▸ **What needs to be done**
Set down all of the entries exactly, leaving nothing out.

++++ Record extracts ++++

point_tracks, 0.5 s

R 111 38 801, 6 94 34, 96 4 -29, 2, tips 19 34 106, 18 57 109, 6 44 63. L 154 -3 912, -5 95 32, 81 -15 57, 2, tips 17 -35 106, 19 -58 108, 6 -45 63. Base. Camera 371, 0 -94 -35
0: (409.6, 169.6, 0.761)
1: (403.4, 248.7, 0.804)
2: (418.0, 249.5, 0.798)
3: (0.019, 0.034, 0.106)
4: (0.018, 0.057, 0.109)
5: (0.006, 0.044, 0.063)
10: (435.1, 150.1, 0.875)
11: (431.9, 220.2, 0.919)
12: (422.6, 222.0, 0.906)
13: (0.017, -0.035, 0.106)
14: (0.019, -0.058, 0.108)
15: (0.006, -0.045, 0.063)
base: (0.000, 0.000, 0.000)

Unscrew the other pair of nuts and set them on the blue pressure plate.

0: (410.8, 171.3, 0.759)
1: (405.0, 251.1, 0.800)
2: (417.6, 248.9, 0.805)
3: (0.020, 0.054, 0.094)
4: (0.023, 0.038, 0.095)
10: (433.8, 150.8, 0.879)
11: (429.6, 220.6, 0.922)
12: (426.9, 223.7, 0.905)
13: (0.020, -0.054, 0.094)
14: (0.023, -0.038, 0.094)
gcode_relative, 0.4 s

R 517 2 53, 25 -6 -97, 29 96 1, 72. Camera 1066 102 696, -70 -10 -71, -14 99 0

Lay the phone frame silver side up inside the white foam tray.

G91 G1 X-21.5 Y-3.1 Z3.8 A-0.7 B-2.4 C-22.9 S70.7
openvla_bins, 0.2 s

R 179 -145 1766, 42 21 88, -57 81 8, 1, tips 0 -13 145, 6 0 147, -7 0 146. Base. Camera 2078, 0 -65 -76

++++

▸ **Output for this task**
point_tracks, 0.5 s

R 111 38 801, 6 94 34, 96 4 -29, 2, tips 19 34 106, 18 57 109, 6 44 63. L 154 -3 912, -5 95 32, 81 -15 57, 2, tips 17 -35 106, 19 -58 108, 6 -45 63. Base. Camera 371, 0 -94 -35
0: (409.6, 169.6, 0.761)
1: (403.4, 248.7, 0.804)
2: (418.0, 249.5, 0.798)
3: (0.019, 0.034, 0.106)
4: (0.018, 0.057, 0.109)
5: (0.006, 0.044, 0.063)
10: (435.1, 150.1, 0.875)
11: (431.9, 220.2, 0.919)
12: (422.6, 222.0, 0.906)
13: (0.017, -0.035, 0.106)
14: (0.019, -0.058, 0.108)
15: (0.006, -0.045, 0.063)
base: (0.000, 0.000, 0.000)

Unscrew the other pair of nuts and set them on the blue pressure plate.

0: (410.8, 171.3, 0.759)
1: (405.0, 251.1, 0.800)
2: (417.6, 248.9, 0.805)
3: (0.020, 0.054, 0.094)
4: (0.023, 0.038, 0.095)
10: (433.8, 150.8, 0.879)
11: (429.6, 220.6, 0.922)
12: (426.9, 223.7, 0.905)
13: (0.020, -0.054, 0.094)
14: (0.023, -0.038, 0.094)
gcode_relative, 0.4 s

R 517 2 53, 25 -6 -97, 29 96 1, 72. Camera 1066 102 696, -70 -10 -71, -14 99 0

Lay the phone frame silver side up inside the white foam tray.

G91 G1 X-21.5 Y-3.1 Z3.8 A-0.7 B-2.4 C-22.9 S70.7
openvla_bins, 0.2 s

R 179 -145 1766, 42 21 88, -57 81 8, 1, tips 0 -13 145, 6 0 147, -7 0 146. Base. Camera 2078, 0 -65 -76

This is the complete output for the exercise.